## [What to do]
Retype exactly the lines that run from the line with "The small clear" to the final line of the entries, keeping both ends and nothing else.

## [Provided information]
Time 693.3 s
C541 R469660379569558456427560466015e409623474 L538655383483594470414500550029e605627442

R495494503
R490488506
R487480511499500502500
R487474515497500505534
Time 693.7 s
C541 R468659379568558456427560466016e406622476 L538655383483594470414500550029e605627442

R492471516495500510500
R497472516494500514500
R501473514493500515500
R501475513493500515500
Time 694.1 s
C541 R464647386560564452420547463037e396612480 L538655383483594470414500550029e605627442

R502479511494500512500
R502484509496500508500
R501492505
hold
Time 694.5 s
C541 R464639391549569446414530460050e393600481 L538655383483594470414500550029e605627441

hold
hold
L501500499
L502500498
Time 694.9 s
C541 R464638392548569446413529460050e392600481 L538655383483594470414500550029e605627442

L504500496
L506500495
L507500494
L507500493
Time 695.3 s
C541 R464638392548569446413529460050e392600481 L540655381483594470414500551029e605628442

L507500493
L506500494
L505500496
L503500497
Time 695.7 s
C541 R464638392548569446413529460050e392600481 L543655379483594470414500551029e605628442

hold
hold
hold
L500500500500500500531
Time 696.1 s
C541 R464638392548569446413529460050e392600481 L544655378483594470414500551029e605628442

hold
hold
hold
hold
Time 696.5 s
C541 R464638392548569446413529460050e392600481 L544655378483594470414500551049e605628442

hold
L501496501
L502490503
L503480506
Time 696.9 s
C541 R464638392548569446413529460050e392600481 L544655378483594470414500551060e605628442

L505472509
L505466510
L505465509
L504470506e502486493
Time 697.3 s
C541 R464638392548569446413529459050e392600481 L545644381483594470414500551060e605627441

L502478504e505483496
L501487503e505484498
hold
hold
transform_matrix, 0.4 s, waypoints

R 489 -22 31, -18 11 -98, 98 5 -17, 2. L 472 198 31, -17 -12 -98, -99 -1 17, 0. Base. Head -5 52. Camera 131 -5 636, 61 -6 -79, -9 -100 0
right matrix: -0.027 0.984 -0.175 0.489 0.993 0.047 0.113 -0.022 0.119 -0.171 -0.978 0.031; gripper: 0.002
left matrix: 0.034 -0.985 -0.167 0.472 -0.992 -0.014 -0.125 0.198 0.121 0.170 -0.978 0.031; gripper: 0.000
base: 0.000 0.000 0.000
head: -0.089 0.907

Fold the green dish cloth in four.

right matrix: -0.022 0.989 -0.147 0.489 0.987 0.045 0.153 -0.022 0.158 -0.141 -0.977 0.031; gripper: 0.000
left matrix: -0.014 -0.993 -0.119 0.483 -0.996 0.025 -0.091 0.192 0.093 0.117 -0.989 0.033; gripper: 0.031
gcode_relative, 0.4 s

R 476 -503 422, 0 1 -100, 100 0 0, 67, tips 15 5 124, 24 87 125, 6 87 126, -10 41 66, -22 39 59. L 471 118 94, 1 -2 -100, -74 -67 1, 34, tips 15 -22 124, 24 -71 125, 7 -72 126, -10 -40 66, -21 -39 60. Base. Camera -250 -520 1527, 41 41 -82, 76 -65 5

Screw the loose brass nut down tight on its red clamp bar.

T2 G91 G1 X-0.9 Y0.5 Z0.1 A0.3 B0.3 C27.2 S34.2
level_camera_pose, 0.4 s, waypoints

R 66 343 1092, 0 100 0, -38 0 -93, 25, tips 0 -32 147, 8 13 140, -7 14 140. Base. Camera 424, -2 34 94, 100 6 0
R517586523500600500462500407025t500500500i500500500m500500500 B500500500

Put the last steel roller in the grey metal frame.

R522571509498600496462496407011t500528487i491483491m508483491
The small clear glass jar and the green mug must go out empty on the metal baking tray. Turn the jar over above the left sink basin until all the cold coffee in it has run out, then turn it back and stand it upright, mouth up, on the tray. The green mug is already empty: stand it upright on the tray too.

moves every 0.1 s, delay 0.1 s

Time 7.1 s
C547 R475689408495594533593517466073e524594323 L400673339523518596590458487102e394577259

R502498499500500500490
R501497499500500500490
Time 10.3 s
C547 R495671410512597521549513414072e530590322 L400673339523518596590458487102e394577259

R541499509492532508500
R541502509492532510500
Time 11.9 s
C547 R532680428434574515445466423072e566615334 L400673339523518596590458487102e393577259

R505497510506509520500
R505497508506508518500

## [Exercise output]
The small clear glass jar and the green mug must go out empty on the metal baking tray. Turn the jar over above the left sink basin until all the cold coffee in it has run out, then turn it back and stand it upright, mouth up, on the tray. The green mug is already empty: stand it upright on the tray too.

moves every 0.1 s, delay 0.1 s

Time 7.1 s
C547 R475689408495594533593517466073e524594323 L400673339523518596590458487102e394577259

R502498499500500500490
R501497499500500500490
Time 10.3 s
C547 R495671410512597521549513414072e530590322 L400673339523518596590458487102e394577259

R541499509492532508500
R541502509492532510500
Time 11.9 s
C547 R532680428434574515445466423072e566615334 L400673339523518596590458487102e393577259

R505497510506509520500
R505497508506508518500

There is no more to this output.